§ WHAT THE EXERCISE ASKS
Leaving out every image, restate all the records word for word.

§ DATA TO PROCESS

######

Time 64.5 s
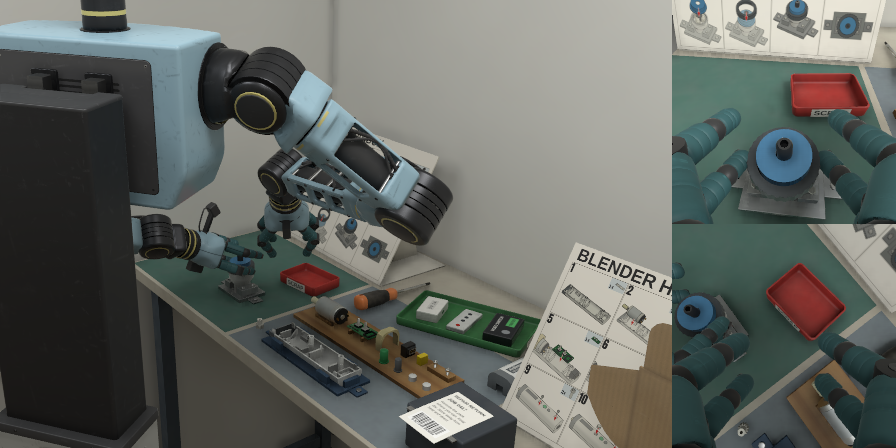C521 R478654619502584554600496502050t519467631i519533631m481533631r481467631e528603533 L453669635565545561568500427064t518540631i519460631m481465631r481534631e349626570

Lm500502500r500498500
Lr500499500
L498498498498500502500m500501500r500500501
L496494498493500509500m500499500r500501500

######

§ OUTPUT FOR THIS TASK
Time 64.5 s
C521 R478654619502584554600496502050t519467631i519533631m481533631r481467631e528603533 L453669635565545561568500427064t518540631i519460631m481465631r481534631e349626570

Lm500502500r500498500
Lr500499500
L498498498498500502500m500501500r500500501
L496494498493500509500m500499500r500501500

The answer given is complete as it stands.